Comment, Comics and the Contrary.
Contact: aj_bartlett1977*at*yahoo*dot*co*dot*uk
After the fantasistic front pages of the Sun [
1,
2,
3,
4], the fascistic rants of Melanie Phillips [here are the
2001 and the
2004 rants – I would bet a fiver that she comes up with something similar, though perhaps more extreme, this year] and
the plaigiaristic hackery of Janet Street-Porter,
the great contemporary myth of Christmas is stripped bare in newsprint. Despite what you might read for the first twenty four days of December in papers from across the political spectrum – at least the spectrum as defined by the mass market newspapers – Christmas is not under attack. It is not being banned. And these things that are not happening are not being done by foreigners, ethnic minorities, migrants, asylum seekers, or any other poxy proxy phrase behind which the tabloids hide their racism.
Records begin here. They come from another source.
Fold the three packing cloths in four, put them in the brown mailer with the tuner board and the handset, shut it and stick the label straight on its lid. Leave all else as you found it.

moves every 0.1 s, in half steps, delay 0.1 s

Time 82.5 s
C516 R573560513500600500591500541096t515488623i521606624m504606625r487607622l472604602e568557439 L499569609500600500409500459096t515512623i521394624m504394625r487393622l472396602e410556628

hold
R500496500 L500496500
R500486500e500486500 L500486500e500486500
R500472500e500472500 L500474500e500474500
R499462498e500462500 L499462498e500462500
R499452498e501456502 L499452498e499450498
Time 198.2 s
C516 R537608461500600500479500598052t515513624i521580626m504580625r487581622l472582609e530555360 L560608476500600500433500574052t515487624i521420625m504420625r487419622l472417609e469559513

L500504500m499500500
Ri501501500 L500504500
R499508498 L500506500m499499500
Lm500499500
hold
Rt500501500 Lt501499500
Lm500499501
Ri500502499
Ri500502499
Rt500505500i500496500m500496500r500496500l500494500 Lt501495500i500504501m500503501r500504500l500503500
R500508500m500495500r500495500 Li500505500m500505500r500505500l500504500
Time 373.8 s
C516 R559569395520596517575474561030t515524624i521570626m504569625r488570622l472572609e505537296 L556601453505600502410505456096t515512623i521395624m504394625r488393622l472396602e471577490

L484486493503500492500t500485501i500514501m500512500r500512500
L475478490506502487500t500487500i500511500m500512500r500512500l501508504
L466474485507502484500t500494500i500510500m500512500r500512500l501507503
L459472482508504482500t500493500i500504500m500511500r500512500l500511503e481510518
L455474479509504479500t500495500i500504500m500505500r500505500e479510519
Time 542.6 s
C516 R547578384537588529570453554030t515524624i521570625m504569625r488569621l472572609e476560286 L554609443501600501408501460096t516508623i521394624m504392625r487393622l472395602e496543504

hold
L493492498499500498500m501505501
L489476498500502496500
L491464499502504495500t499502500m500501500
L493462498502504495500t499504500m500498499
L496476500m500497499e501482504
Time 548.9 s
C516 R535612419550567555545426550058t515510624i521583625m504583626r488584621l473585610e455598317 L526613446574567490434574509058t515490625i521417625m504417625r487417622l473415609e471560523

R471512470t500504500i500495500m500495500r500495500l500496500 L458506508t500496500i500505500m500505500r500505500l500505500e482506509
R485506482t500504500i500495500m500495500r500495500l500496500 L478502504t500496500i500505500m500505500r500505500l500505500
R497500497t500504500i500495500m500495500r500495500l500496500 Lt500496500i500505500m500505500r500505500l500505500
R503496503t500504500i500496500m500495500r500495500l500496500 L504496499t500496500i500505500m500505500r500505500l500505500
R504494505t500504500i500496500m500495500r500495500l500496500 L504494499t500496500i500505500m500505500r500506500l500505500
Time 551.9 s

Thanks to Oliver Burkeman and The Guardian for doing what The Independent should have done. And it might well have done, if it were not for the fact the The Independent was lumbered with an editor-at-large who cannot see dangerous bigoted nonsense for what it is. And it was hardly very well disguised bigoted nonsense. It was on the front page of The Sun. It may as well as come in a box labelled ‘bigoted nonsense’. Mind you, Street-Porter once chose to work with the ‘
award-winning’
Kelvin MacKenzie.
In other news,
Jack Straw wants to talk to an imaginary person. And he wants to do so on behalf of an imaginary person. I would have had some respect for him if this imaginary person were
Santa Claus. At least there is some evidence for Santa’s existence. Children do in fact receive presents, even if
the distribution of such gifts is contrary to Santa’s mythic mission statement. The resulting inequalities are just a small part of the persuasive argument for the non-existence of Santa. But at least there is a speck of an empirical case. By contrast, there is no material evidence that anyone is ‘banning’ Christmas. It is not just, as Jack Straw acknowledges, that there are no ‘people of other faiths’ calling for Christmas to be banned on the grounds of offence. But there are no ‘PC’ ‘do-gooders’ who are “second-guess[ing] how they think others will or may react, without even asking them”.
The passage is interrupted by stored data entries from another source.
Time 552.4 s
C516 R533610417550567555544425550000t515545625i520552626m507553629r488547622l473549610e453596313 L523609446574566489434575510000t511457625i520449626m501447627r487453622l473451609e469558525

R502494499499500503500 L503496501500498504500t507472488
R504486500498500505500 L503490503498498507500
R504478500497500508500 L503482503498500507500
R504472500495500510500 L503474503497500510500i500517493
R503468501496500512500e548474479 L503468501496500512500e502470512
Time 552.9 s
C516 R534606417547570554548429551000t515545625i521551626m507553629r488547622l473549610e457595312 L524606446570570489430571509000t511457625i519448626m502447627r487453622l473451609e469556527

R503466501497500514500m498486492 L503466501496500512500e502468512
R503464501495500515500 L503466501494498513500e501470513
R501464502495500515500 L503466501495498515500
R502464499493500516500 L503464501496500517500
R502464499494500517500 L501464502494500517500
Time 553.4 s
So Straw wants to speak to a fictional character invented by
The Sun on behalf of the Archangel Gabriel in order to have a 'big conversation' about something that is not happening. Straw was Home Secretary (responsible for the release of Pinochet - perhaps Straw can petition Gabriel to ease the dictator's entry to Heaven) and Foreign Secretary. No wonder he has some problems dealing with the actually existing world, a world where, in fact, Iraq had no WMDs, and a world where, in fact, the advocates and administrators of the invasion were notorious human-rights violators.